The Book I am reading is “Inside Apple” - by Adam Lashinsky
The secrets Behind the Past and Future Success of Steve Job’s Iconic Brand
In the first Chapter- Rethink Leadership. Adam frames Steve as a leader using countless examples to drill home the image of Steve as a narcissistic, micro managing, God like leader. Steve led in a way that was in contrast to conventional wisdom. Culture at Apple was consistent with the traits and style of its dominating leader. It was secretive, not transparent. It was micro managing not empowering. It was in most ways a very large start-up and that is the culture that Steve wanted it to be. But despite all these things, the current mindset of thinking would cause a business to derail, Steve and the Apple train continually picked up steam and success by almost all accounts. With this as the back drop several questions come to mind that needs to be explored.
Work Culture
A company is the reflection of its leader’s actions and behaviours. Steve was a micromanager who reviews every single ad, every product design, every outbound communication, his hand is on everything and if he doesn’t like it, he changes it and he wins every time. That is not the leadership style of most managers, we tend to delegate more, we think hire the right people and let them do their job. But is that right? Should they be more balanced in their approach? Is some of the question that arises after reading the book.
Accountability
Adam captures Steve theory of accountability crisply in a janitor story he shares that Steve shares with and reminds all employees once they reach a certain level of the organization. The basic tenant on the story is that when you are a janitor and you can’t access an office to clear the trash because your key no longer works, that is an acceptable answer with an easy solution.

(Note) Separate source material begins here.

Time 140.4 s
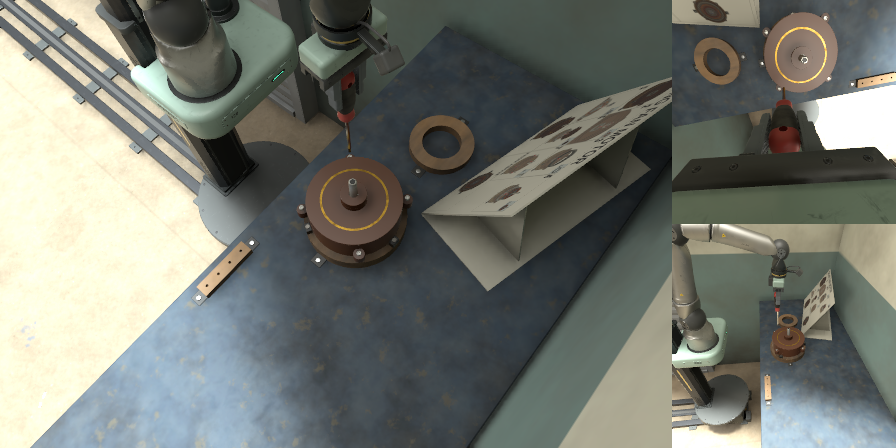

Somewhere between the janitor and the CEO reasons stops mattering and that level is senior executive. Like an invoking Yoda from star wars Jobs would tell the VP: “Do or do not. There is no try” Apple didn’t disappoint its customers, executives would not disappoint Steve.
Focus
Adam tells the story of life at Apple leading up the launch of the iPhone. During this time the massive organization concentrated all of its best on a single product. Think about the confidence and belief required to make that call in an organization. All your bread and butter products that make you what you are and all the countless number of customers behind those products are going to be ‘risked’ to put almost all of your eggs in the basket of a product that has no equivalent, no real market research to speak of, no pivots, no A/B testing, just Steve’s belief that it was the right product at the right time.
It will take years, but eventually the world will learn if Steve Jobs was Apple – or if he succeeded in building a complex organism strong enough to survive his death.